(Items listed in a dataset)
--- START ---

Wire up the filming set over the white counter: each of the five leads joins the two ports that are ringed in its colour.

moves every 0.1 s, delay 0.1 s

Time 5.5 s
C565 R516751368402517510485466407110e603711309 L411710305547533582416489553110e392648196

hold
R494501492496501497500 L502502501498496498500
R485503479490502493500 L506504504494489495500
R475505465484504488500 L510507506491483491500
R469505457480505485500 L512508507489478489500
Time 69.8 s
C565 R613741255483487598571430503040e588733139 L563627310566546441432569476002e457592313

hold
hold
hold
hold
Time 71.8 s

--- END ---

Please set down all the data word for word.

Wire up the filming set over the white counter: each of the five leads joins the two ports that are ringed in its colour.

moves every 0.1 s, delay 0.1 s

Time 5.5 s
C565 R516751368402517510485466407110e603711309 L411710305547533582416489553110e392648196

hold
R494501492496501497500 L502502501498496498500
R485503479490502493500 L506504504494489495500
R475505465484504488500 L510507506491483491500
R469505457480505485500 L512508507489478489500
Time 69.8 s
C565 R613741255483487598571430503040e588733139 L563627310566546441432569476002e457592313

hold
hold
hold
hold
Time 71.8 s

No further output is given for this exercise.